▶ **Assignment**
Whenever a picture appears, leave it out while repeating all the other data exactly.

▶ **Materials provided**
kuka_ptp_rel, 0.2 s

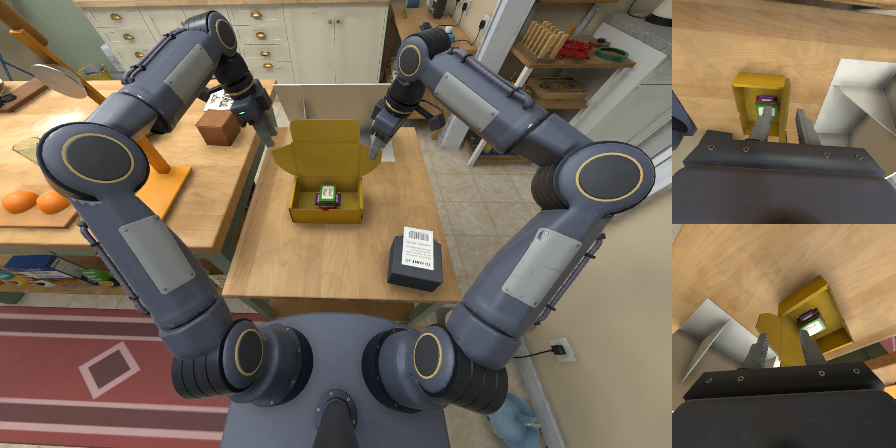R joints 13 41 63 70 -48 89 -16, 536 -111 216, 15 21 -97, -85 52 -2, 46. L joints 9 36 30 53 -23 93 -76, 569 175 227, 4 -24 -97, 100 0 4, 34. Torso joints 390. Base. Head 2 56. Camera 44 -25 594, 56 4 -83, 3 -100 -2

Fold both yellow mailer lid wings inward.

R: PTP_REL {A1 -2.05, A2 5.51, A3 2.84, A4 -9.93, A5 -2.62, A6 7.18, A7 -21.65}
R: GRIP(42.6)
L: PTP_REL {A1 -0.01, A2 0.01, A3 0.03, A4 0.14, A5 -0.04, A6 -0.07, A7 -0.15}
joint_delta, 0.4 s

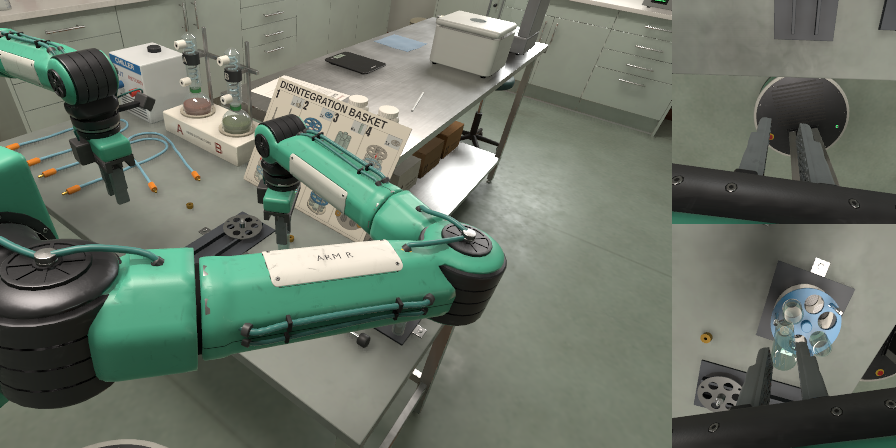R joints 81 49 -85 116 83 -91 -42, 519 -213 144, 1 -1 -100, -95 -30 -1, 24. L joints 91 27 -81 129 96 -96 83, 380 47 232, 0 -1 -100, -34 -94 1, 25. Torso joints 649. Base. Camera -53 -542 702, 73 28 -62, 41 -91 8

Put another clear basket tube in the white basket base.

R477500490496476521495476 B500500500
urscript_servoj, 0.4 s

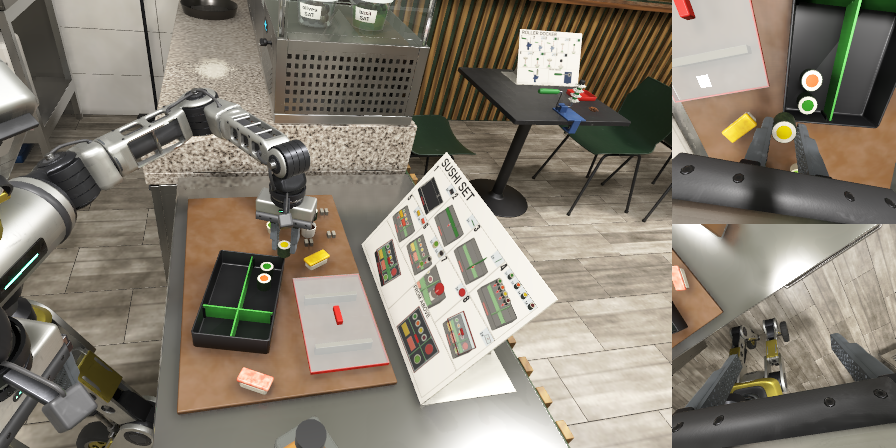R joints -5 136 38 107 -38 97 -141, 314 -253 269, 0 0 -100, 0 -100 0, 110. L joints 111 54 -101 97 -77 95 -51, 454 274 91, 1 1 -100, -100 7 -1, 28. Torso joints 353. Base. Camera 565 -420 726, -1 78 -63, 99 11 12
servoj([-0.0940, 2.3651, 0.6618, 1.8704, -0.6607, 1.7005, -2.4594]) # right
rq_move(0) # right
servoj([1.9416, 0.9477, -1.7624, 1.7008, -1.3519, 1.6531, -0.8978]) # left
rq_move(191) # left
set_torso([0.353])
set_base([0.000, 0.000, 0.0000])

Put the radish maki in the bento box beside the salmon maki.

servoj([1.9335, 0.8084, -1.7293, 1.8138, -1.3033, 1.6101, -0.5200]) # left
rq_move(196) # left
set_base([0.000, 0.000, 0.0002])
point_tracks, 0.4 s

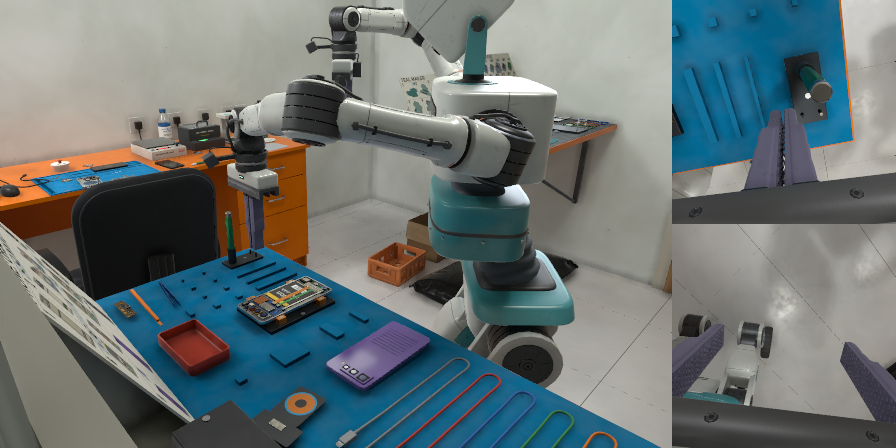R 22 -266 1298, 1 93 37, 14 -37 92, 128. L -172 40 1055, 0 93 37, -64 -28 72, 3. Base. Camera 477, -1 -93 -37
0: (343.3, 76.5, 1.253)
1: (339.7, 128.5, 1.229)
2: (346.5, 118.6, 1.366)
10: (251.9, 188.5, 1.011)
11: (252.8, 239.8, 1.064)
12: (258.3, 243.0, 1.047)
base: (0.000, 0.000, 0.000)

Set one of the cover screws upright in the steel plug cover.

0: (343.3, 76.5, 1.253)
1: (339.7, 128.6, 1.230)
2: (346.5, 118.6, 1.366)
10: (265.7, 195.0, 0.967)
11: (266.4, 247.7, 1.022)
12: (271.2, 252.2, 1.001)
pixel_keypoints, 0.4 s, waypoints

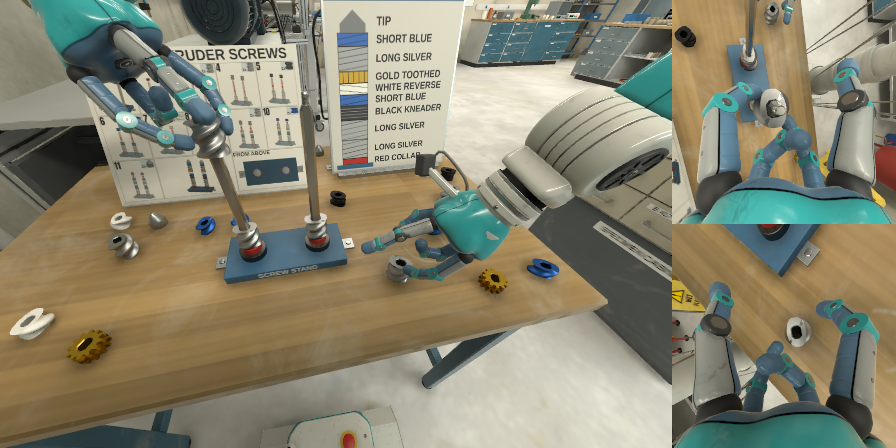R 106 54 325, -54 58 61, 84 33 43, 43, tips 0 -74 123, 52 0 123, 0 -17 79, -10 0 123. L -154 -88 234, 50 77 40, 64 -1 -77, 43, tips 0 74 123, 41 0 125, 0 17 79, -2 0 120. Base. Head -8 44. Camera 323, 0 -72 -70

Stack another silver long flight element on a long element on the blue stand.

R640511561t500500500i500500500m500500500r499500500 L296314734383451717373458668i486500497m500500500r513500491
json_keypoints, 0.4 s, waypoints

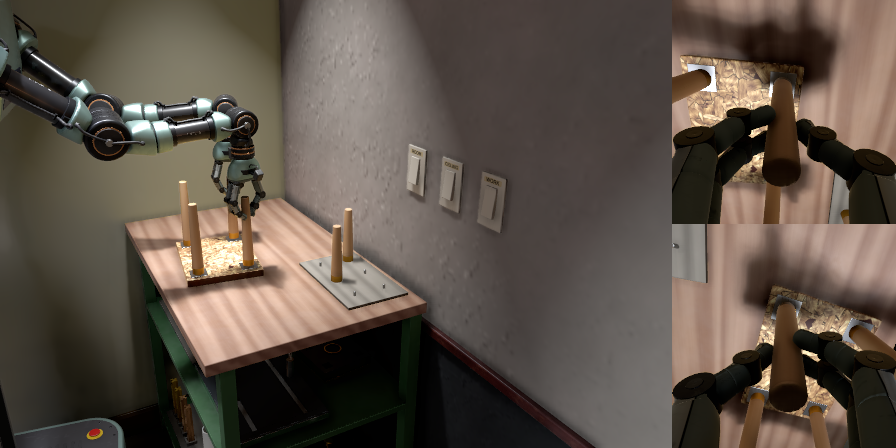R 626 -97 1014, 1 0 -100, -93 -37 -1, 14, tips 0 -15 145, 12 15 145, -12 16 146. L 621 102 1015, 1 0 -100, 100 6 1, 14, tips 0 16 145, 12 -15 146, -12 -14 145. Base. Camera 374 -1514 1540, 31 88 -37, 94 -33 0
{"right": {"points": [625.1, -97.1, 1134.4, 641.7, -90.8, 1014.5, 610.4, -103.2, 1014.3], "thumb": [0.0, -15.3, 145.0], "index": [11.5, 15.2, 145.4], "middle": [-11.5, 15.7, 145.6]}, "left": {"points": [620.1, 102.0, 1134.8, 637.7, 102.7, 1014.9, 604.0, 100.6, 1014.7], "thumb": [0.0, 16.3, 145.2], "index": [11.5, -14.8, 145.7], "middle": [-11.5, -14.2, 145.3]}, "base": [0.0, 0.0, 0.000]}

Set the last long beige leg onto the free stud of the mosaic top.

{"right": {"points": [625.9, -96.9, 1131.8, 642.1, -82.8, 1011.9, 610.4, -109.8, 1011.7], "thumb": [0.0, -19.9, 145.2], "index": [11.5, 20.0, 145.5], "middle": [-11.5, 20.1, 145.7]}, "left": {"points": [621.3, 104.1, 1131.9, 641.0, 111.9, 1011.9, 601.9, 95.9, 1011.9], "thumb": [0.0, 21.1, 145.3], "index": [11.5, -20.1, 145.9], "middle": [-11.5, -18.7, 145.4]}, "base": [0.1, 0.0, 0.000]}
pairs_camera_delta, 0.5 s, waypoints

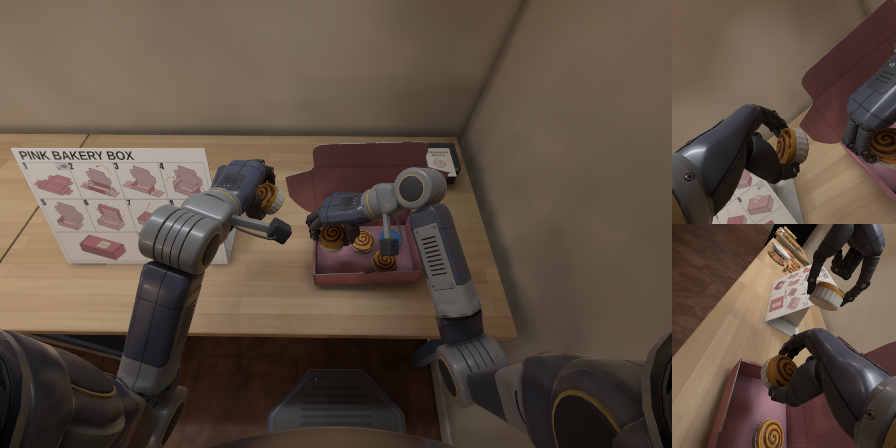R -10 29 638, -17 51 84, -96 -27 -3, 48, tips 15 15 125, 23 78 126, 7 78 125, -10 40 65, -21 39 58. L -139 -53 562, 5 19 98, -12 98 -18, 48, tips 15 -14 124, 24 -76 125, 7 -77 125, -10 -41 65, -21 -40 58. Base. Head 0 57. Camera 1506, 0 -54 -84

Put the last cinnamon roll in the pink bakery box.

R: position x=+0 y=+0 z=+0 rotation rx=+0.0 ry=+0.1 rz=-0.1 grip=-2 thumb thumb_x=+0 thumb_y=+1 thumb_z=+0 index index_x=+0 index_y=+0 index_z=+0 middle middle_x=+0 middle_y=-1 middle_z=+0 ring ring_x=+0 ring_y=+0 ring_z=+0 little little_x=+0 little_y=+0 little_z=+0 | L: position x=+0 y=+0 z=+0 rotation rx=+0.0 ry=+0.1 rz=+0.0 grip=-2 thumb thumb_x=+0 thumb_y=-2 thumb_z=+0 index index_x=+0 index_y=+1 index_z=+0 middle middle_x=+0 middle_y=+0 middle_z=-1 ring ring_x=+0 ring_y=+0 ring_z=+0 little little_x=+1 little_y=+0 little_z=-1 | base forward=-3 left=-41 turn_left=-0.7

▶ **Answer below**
kuka_ptp_rel, 0.2 s

R joints 13 41 63 70 -48 89 -16, 536 -111 216, 15 21 -97, -85 52 -2, 46. L joints 9 36 30 53 -23 93 -76, 569 175 227, 4 -24 -97, 100 0 4, 34. Torso joints 390. Base. Head 2 56. Camera 44 -25 594, 56 4 -83, 3 -100 -2

Fold both yellow mailer lid wings inward.

R: PTP_REL {A1 -2.05, A2 5.51, A3 2.84, A4 -9.93, A5 -2.62, A6 7.18, A7 -21.65}
R: GRIP(42.6)
L: PTP_REL {A1 -0.01, A2 0.01, A3 0.03, A4 0.14, A5 -0.04, A6 -0.07, A7 -0.15}
joint_delta, 0.4 s

R joints 81 49 -85 116 83 -91 -42, 519 -213 144, 1 -1 -100, -95 -30 -1, 24. L joints 91 27 -81 129 96 -96 83, 380 47 232, 0 -1 -100, -34 -94 1, 25. Torso joints 649. Base. Camera -53 -542 702, 73 28 -62, 41 -91 8

Put another clear basket tube in the white basket base.

R477500490496476521495476 B500500500
urscript_servoj, 0.4 s

R joints -5 136 38 107 -38 97 -141, 314 -253 269, 0 0 -100, 0 -100 0, 110. L joints 111 54 -101 97 -77 95 -51, 454 274 91, 1 1 -100, -100 7 -1, 28. Torso joints 353. Base. Camera 565 -420 726, -1 78 -63, 99 11 12
servoj([-0.0940, 2.3651, 0.6618, 1.8704, -0.6607, 1.7005, -2.4594]) # right
rq_move(0) # right
servoj([1.9416, 0.9477, -1.7624, 1.7008, -1.3519, 1.6531, -0.8978]) # left
rq_move(191) # left
set_torso([0.353])
set_base([0.000, 0.000, 0.0000])

Put the radish maki in the bento box beside the salmon maki.

servoj([1.9335, 0.8084, -1.7293, 1.8138, -1.3033, 1.6101, -0.5200]) # left
rq_move(196) # left
set_base([0.000, 0.000, 0.0002])
point_tracks, 0.4 s

R 22 -266 1298, 1 93 37, 14 -37 92, 128. L -172 40 1055, 0 93 37, -64 -28 72, 3. Base. Camera 477, -1 -93 -37
0: (343.3, 76.5, 1.253)
1: (339.7, 128.5, 1.229)
2: (346.5, 118.6, 1.366)
10: (251.9, 188.5, 1.011)
11: (252.8, 239.8, 1.064)
12: (258.3, 243.0, 1.047)
base: (0.000, 0.000, 0.000)

Set one of the cover screws upright in the steel plug cover.

0: (343.3, 76.5, 1.253)
1: (339.7, 128.6, 1.230)
2: (346.5, 118.6, 1.366)
10: (265.7, 195.0, 0.967)
11: (266.4, 247.7, 1.022)
12: (271.2, 252.2, 1.001)
pixel_keypoints, 0.4 s, waypoints

R 106 54 325, -54 58 61, 84 33 43, 43, tips 0 -74 123, 52 0 123, 0 -17 79, -10 0 123. L -154 -88 234, 50 77 40, 64 -1 -77, 43, tips 0 74 123, 41 0 125, 0 17 79, -2 0 120. Base. Head -8 44. Camera 323, 0 -72 -70

Stack another silver long flight element on a long element on the blue stand.

R640511561t500500500i500500500m500500500r499500500 L296314734383451717373458668i486500497m500500500r513500491
json_keypoints, 0.4 s, waypoints

R 626 -97 1014, 1 0 -100, -93 -37 -1, 14, tips 0 -15 145, 12 15 145, -12 16 146. L 621 102 1015, 1 0 -100, 100 6 1, 14, tips 0 16 145, 12 -15 146, -12 -14 145. Base. Camera 374 -1514 1540, 31 88 -37, 94 -33 0
{"right": {"points": [625.1, -97.1, 1134.4, 641.7, -90.8, 1014.5, 610.4, -103.2, 1014.3], "thumb": [0.0, -15.3, 145.0], "index": [11.5, 15.2, 145.4], "middle": [-11.5, 15.7, 145.6]}, "left": {"points": [620.1, 102.0, 1134.8, 637.7, 102.7, 1014.9, 604.0, 100.6, 1014.7], "thumb": [0.0, 16.3, 145.2], "index": [11.5, -14.8, 145.7], "middle": [-11.5, -14.2, 145.3]}, "base": [0.0, 0.0, 0.000]}

Set the last long beige leg onto the free stud of the mosaic top.

{"right": {"points": [625.9, -96.9, 1131.8, 642.1, -82.8, 1011.9, 610.4, -109.8, 1011.7], "thumb": [0.0, -19.9, 145.2], "index": [11.5, 20.0, 145.5], "middle": [-11.5, 20.1, 145.7]}, "left": {"points": [621.3, 104.1, 1131.9, 641.0, 111.9, 1011.9, 601.9, 95.9, 1011.9], "thumb": [0.0, 21.1, 145.3], "index": [11.5, -20.1, 145.9], "middle": [-11.5, -18.7, 145.4]}, "base": [0.1, 0.0, 0.000]}
pairs_camera_delta, 0.5 s, waypoints

R -10 29 638, -17 51 84, -96 -27 -3, 48, tips 15 15 125, 23 78 126, 7 78 125, -10 40 65, -21 39 58. L -139 -53 562, 5 19 98, -12 98 -18, 48, tips 15 -14 124, 24 -76 125, 7 -77 125, -10 -41 65, -21 -40 58. Base. Head 0 57. Camera 1506, 0 -54 -84

Put the last cinnamon roll in the pink bakery box.

R: position x=+0 y=+0 z=+0 rotation rx=+0.0 ry=+0.1 rz=-0.1 grip=-2 thumb thumb_x=+0 thumb_y=+1 thumb_z=+0 index index_x=+0 index_y=+0 index_z=+0 middle middle_x=+0 middle_y=-1 middle_z=+0 ring ring_x=+0 ring_y=+0 ring_z=+0 little little_x=+0 little_y=+0 little_z=+0 | L: position x=+0 y=+0 z=+0 rotation rx=+0.0 ry=+0.1 rz=+0.0 grip=-2 thumb thumb_x=+0 thumb_y=-2 thumb_z=+0 index index_x=+0 index_y=+1 index_z=+0 middle middle_x=+0 middle_y=+0 middle_z=-1 ring ring_x=+0 ring_y=+0 ring_z=+0 little little_x=+1 little_y=+0 little_z=-1 | base forward=-3 left=-41 turn_left=-0.7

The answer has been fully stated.